Эти слова, основанные на наблюдении феномена, возвращавшего Веронике красоту во время причастия, наделали немало шуму в Лиможе, где новый товарищ прокурора, которому, по слухам, обещано было место прокурора, играл в ту пору первую роль. Во всех провинциальных городах человек, хоть немного возвышающийся над общим уровнем, пользуется более или менее длительное время всеобщим преклонением, которое часто обманывает и самый предмет этого преходящего культа. Подобной общественной прихоти мы обязаны появлением окружных знаменитостей, наделенных мнимыми достоинствами непризнанных гениев, судьба которых всегда плачевна. Человек, которого вводят в моду женщины, обычно бывает приезжим, а не местным жителем. Однако в отношении виконта де Гранвиля его поклонники, как ни странно, ничуть не ошиблись.

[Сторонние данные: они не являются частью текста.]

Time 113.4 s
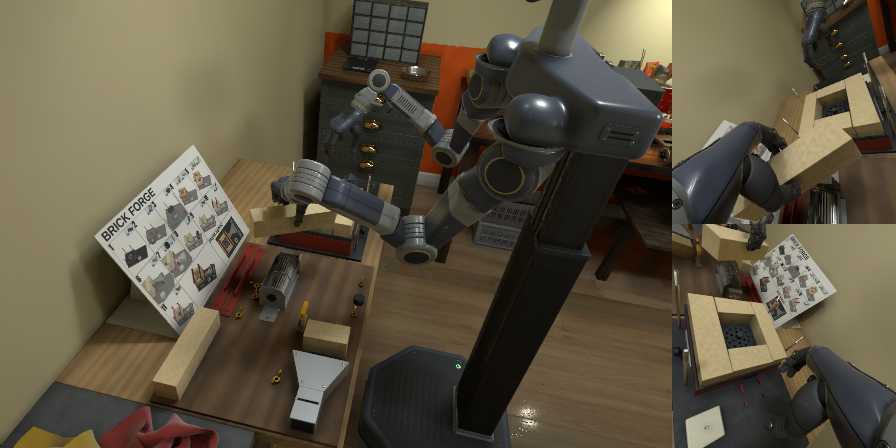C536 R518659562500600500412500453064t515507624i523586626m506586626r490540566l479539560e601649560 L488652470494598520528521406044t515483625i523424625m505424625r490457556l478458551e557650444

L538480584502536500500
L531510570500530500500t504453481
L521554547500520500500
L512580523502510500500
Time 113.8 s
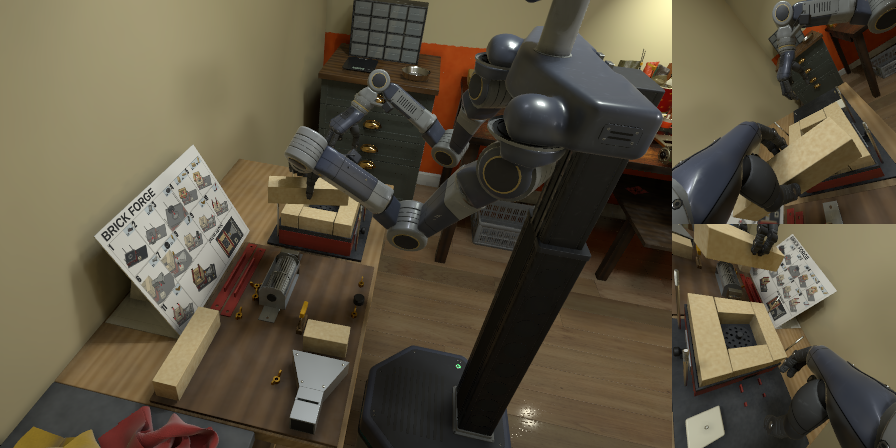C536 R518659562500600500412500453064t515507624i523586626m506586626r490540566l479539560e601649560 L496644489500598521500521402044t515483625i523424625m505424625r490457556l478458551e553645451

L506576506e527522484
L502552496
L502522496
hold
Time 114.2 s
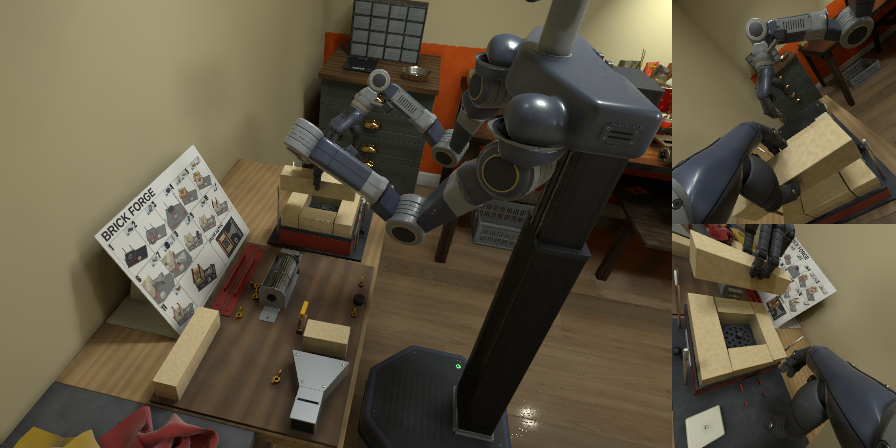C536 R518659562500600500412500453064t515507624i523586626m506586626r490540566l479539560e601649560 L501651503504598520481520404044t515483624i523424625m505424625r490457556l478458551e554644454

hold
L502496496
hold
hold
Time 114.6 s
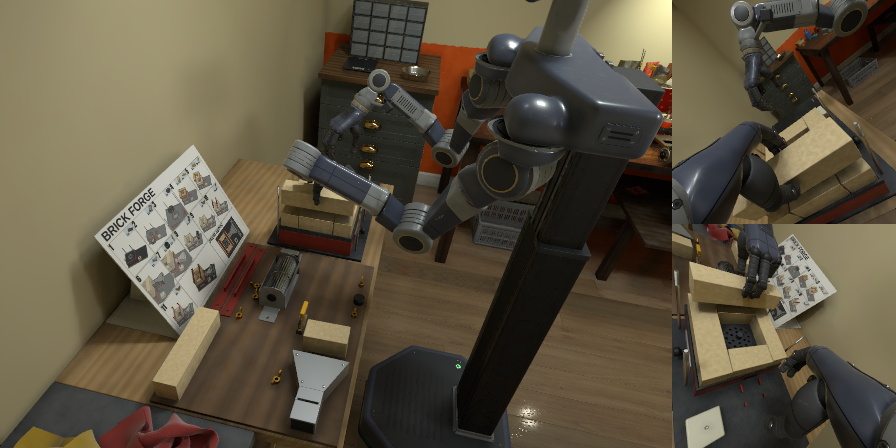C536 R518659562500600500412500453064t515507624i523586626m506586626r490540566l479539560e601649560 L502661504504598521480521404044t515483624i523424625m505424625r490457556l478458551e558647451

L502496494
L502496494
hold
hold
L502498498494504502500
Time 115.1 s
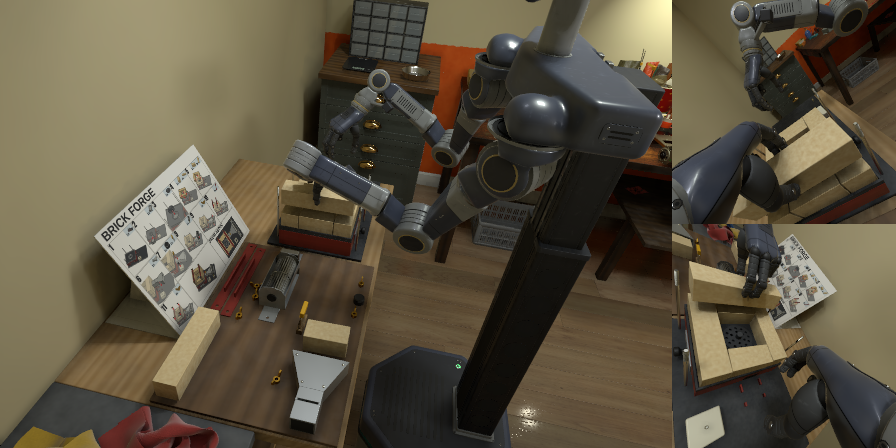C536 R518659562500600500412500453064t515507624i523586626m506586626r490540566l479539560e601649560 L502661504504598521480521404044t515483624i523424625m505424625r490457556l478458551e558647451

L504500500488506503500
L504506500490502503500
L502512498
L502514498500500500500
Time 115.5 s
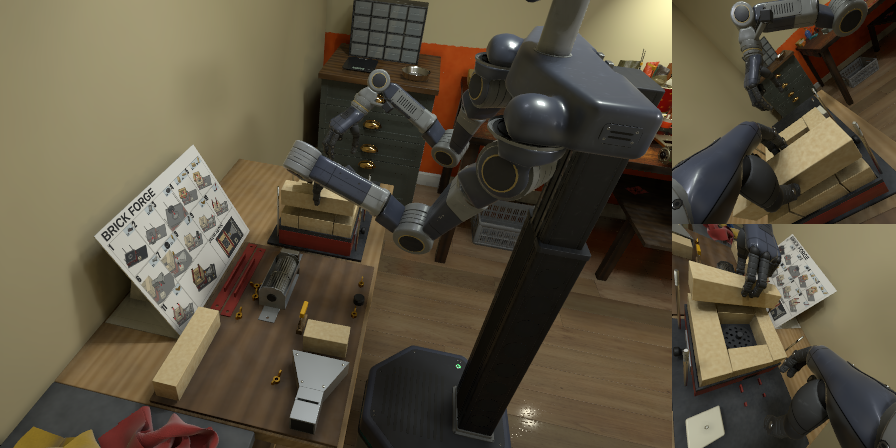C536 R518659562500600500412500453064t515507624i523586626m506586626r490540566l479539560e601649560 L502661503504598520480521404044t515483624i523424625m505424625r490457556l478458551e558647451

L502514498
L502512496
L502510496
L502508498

Госпожа Граслен была единственной женщиной, с которой парижанин мог обменяться мыслями и поддерживать интересную беседу. Через несколько месяцев после своего приезда товарищ прокурора, увлеченный прелестью речей и манер Вероники, предложил аббату Дютейлю и нескольким заметным в городе лицам собираться для игры в вист у г-жи Граслен. Вероника начала принимать пять раз в неделю; два дня, говорила она, ей хотелось оставить свободными для нужд своего дома. Когда вокруг г-жи Граслен собрались все выдающиеся люди города, выяснилось, что и другие не прочь приобрести патент на ум, войдя в принятое у нее общество. Вероника допустила в свой салон нескольких известных своими достоинствами военных из местного гарнизона и штаба. Свобода мнений, которой пользовались гости, и абсолютная скромность, которой все они придерживались, не сговариваясь и приняв за образец законы самого высшего света, вынуждали Веронику быть чрезвычайно разборчивой по отношению к людям, домогавшимся как чести ее общества. Городские дамы не без зависти увидели, что г-жу Граслен окружают самые умные, самые любезные мужчины в Лиможе. Но чем больше сдержанности проявляла Вероника, тем шире распространялось ее влияние. Она приняла у себя нескольких женщин, которые приехали с мужьями из Парижа и были в ужасе от провинциальных сплетен. Когда в этом избранном обществе появлялся случайный пришелец, по молчаливому согласию, разговор тут же менялся, и гости болтали только о пустяках. Итак, особняк Граслена превратился в оазис, где выдающиеся умы отдыхали от скуки провинциальной жизни, где люди, связанные с правительством, могли открыто говорить о политике, не боясь, что слова их получат огласку, где тонко высмеивали все, достойное осмеяния, где каждый сбрасывал одежды своей профессии и становился самим собой. Итак, г-жа Граслен — некогда безвестная девочка, объявленная ничтожеством и глупенькой дурнушкой, — в 1828 году стала первым лицом в городе и самой знаменитой из представительниц женского общества.